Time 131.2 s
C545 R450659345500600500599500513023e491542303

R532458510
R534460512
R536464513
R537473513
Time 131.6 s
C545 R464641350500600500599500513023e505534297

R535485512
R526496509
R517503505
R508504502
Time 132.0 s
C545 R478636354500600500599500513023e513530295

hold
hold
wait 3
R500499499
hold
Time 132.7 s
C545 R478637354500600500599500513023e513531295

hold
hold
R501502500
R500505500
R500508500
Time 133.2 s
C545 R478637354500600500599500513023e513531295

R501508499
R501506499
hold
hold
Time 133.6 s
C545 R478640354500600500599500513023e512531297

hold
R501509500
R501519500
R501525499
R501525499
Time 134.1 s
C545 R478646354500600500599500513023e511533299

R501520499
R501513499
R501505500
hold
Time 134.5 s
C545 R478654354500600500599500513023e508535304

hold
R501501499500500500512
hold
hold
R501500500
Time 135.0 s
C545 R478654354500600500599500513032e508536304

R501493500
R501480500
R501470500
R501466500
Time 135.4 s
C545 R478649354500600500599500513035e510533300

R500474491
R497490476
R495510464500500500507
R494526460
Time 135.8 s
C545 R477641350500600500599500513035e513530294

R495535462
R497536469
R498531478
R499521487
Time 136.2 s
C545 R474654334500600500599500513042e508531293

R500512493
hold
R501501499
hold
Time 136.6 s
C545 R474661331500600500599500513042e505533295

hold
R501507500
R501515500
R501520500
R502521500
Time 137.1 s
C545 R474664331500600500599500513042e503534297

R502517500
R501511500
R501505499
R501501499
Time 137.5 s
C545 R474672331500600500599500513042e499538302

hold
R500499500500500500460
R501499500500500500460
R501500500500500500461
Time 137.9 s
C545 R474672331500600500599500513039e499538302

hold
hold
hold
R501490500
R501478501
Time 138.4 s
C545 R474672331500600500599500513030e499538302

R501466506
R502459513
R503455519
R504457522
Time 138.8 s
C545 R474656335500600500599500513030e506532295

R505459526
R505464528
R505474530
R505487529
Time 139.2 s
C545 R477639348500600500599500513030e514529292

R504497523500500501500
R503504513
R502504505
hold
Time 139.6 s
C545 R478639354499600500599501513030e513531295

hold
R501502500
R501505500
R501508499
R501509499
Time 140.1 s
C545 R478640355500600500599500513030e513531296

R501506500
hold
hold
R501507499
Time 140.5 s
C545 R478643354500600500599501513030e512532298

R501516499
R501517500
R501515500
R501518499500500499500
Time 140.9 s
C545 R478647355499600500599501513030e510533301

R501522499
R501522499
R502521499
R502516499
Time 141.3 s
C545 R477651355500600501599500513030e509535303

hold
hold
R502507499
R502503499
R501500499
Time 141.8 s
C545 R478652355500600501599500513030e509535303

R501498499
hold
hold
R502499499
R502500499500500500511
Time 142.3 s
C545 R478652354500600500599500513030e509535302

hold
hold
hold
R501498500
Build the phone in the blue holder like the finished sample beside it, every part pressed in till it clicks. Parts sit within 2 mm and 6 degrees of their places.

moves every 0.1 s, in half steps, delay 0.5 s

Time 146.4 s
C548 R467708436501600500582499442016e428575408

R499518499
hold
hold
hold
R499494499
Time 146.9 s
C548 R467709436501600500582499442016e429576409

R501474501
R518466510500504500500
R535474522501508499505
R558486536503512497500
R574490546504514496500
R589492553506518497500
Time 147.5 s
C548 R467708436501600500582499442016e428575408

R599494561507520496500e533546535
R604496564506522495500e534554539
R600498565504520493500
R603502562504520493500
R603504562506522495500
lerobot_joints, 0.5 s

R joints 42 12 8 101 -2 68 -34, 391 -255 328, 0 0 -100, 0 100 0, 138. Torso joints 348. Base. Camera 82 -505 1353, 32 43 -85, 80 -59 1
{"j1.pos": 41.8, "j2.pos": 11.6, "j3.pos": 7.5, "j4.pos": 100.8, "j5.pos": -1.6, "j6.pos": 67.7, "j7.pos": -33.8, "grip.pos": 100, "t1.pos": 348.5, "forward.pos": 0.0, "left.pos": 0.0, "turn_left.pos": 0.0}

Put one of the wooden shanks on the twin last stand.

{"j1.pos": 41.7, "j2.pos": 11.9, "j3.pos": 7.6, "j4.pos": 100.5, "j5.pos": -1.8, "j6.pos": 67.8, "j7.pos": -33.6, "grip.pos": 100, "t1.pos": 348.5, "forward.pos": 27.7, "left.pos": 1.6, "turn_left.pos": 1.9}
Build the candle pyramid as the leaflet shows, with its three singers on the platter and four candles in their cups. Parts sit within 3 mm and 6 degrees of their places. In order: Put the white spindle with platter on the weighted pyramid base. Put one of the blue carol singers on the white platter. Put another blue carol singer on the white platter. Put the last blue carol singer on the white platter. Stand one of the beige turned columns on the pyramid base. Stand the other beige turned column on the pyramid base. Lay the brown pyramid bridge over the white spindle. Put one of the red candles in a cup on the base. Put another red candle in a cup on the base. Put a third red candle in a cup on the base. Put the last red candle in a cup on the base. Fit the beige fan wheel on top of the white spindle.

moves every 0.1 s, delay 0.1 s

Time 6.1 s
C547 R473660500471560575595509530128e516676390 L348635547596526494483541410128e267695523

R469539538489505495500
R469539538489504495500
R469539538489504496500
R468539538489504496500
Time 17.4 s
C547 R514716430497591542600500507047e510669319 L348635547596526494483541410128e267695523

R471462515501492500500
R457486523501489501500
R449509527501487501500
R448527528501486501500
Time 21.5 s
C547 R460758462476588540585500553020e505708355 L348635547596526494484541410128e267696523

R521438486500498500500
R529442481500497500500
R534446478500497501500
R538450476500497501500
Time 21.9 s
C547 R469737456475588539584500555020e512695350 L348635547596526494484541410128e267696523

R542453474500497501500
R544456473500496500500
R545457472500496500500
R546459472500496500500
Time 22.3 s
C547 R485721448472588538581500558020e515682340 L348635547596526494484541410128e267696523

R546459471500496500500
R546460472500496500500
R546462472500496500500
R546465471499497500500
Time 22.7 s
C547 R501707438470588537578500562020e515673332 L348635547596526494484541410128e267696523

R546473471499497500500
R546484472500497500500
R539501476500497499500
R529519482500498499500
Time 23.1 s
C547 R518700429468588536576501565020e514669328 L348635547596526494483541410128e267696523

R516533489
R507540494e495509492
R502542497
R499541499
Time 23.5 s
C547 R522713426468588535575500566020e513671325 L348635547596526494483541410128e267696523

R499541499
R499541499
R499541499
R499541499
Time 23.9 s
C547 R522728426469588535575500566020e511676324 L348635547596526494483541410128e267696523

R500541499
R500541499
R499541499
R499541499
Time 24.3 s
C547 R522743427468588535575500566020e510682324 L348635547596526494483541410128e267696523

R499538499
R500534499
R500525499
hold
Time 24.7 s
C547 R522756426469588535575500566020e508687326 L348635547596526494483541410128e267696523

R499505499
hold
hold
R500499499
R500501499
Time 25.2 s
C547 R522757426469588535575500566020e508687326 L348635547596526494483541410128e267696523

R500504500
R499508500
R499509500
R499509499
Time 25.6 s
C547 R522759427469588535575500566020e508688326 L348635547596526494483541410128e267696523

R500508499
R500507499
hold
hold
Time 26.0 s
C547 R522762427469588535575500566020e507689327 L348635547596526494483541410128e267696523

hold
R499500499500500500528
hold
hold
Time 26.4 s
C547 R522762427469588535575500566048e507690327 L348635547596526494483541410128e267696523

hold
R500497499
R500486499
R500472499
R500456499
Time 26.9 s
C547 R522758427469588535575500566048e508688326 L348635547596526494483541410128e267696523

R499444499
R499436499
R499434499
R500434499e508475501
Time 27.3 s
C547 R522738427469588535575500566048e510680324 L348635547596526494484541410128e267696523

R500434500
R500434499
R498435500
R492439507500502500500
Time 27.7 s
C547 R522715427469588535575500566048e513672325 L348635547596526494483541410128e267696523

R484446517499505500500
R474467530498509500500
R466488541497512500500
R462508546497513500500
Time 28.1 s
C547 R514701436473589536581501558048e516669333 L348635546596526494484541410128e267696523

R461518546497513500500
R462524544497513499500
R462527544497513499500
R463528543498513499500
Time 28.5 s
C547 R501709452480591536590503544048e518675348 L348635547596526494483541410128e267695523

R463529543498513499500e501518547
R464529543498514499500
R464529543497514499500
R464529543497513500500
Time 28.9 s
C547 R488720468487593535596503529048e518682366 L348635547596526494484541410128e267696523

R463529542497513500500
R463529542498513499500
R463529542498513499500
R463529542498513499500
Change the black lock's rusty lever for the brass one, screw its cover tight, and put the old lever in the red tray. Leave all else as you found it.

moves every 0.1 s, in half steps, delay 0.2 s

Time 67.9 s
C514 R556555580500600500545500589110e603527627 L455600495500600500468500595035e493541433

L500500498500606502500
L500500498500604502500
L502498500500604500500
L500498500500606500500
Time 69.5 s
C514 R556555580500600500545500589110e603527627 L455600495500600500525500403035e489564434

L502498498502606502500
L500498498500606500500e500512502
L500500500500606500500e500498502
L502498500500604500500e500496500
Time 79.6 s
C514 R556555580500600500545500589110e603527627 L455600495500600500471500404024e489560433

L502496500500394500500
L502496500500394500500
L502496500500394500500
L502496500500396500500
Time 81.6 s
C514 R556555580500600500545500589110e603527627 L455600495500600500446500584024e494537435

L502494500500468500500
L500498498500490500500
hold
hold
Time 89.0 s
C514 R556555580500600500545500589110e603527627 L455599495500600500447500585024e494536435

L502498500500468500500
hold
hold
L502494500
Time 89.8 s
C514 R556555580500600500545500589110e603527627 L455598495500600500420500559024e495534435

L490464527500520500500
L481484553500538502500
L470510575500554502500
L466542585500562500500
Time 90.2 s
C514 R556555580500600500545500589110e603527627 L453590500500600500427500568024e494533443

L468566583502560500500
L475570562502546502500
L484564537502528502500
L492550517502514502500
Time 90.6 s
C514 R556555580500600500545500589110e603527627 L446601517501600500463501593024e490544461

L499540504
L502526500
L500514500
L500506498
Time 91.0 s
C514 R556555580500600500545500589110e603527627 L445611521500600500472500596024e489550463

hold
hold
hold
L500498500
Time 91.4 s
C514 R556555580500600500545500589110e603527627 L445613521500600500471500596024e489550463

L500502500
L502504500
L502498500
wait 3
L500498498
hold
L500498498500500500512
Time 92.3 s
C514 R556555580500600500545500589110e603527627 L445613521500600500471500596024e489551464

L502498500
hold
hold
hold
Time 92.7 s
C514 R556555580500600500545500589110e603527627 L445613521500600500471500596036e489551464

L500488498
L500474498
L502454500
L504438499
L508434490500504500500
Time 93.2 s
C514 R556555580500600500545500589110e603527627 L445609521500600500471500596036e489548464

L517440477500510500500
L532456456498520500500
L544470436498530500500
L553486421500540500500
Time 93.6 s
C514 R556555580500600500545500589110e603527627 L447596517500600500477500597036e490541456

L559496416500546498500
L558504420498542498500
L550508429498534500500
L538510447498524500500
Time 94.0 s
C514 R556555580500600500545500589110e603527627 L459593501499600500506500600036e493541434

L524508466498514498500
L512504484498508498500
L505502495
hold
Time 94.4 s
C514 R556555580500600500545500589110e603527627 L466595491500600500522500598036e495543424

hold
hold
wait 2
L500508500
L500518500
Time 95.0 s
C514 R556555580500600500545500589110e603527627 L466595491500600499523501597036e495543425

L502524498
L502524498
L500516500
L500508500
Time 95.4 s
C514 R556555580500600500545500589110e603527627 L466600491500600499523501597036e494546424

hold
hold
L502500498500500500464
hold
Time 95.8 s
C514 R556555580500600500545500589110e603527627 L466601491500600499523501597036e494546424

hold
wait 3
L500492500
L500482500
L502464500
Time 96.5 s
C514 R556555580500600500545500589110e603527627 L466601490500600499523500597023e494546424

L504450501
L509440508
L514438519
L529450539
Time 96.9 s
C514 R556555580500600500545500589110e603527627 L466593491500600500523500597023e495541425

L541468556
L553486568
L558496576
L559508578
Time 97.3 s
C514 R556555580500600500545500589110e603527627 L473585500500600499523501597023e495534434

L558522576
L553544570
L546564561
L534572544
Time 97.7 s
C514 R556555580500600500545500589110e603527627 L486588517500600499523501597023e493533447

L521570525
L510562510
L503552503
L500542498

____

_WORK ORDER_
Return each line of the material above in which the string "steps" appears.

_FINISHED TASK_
moves every 0.1 s, in half steps, delay 0.5 s
moves every 0.1 s, in half steps, delay 0.2 s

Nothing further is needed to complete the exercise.